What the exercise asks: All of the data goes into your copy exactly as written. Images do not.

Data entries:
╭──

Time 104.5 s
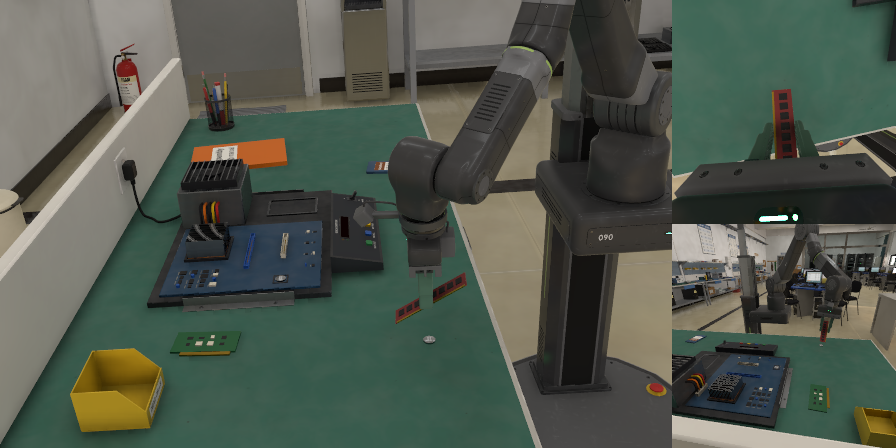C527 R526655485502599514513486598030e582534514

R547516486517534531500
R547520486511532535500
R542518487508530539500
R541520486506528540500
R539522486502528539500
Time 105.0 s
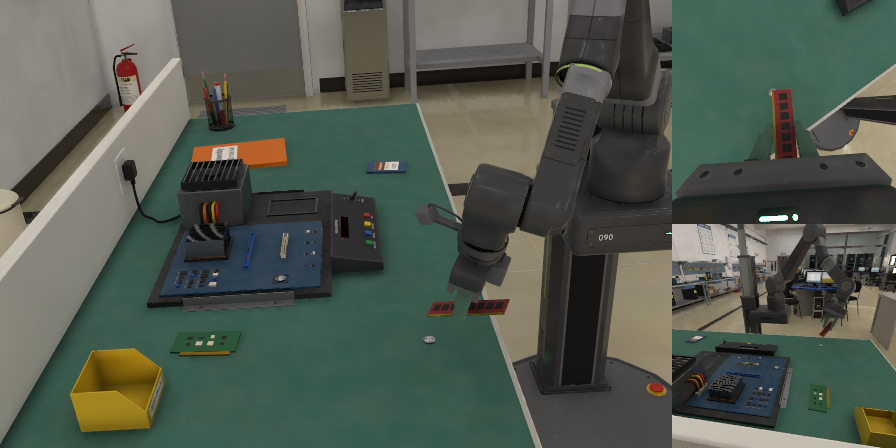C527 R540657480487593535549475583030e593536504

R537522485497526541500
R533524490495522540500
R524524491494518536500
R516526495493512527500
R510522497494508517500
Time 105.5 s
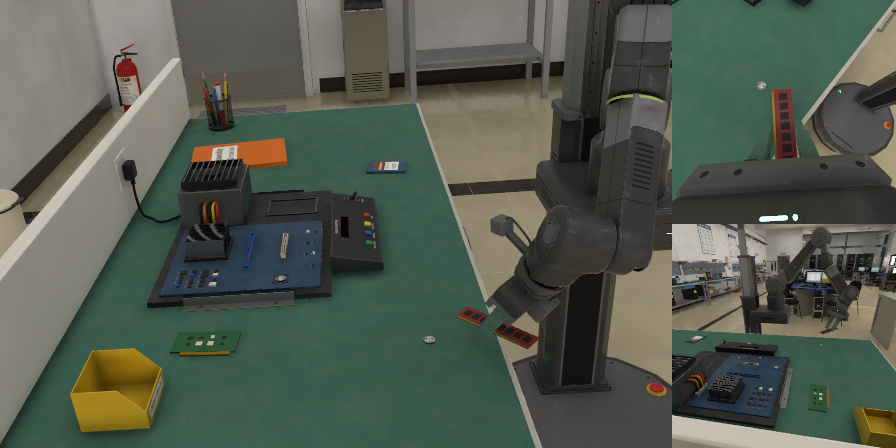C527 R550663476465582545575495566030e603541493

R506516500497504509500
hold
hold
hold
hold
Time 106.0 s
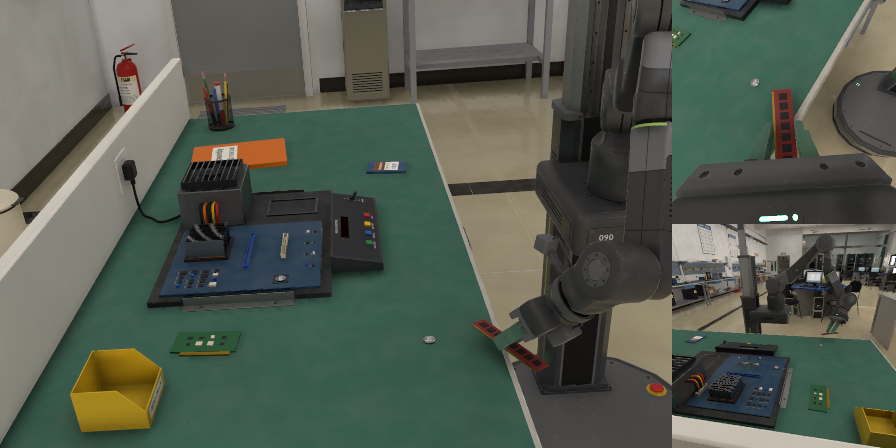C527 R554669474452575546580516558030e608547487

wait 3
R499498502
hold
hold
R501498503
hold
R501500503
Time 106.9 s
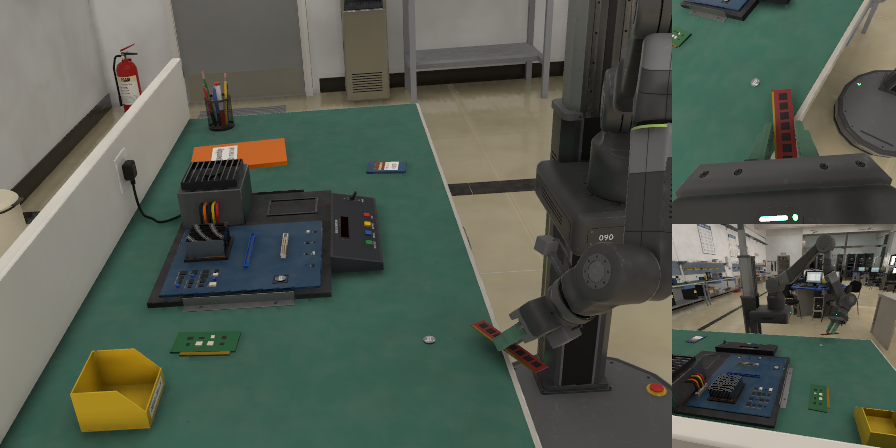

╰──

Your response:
Time 104.5 s
C527 R526655485502599514513486598030e582534514

R547516486517534531500
R547520486511532535500
R542518487508530539500
R541520486506528540500
R539522486502528539500
Time 105.0 s
C527 R540657480487593535549475583030e593536504

R537522485497526541500
R533524490495522540500
R524524491494518536500
R516526495493512527500
R510522497494508517500
Time 105.5 s
C527 R550663476465582545575495566030e603541493

R506516500497504509500
hold
hold
hold
hold
Time 106.0 s
C527 R554669474452575546580516558030e608547487

wait 3
R499498502
hold
hold
R501498503
hold
R501500503
Time 106.9 s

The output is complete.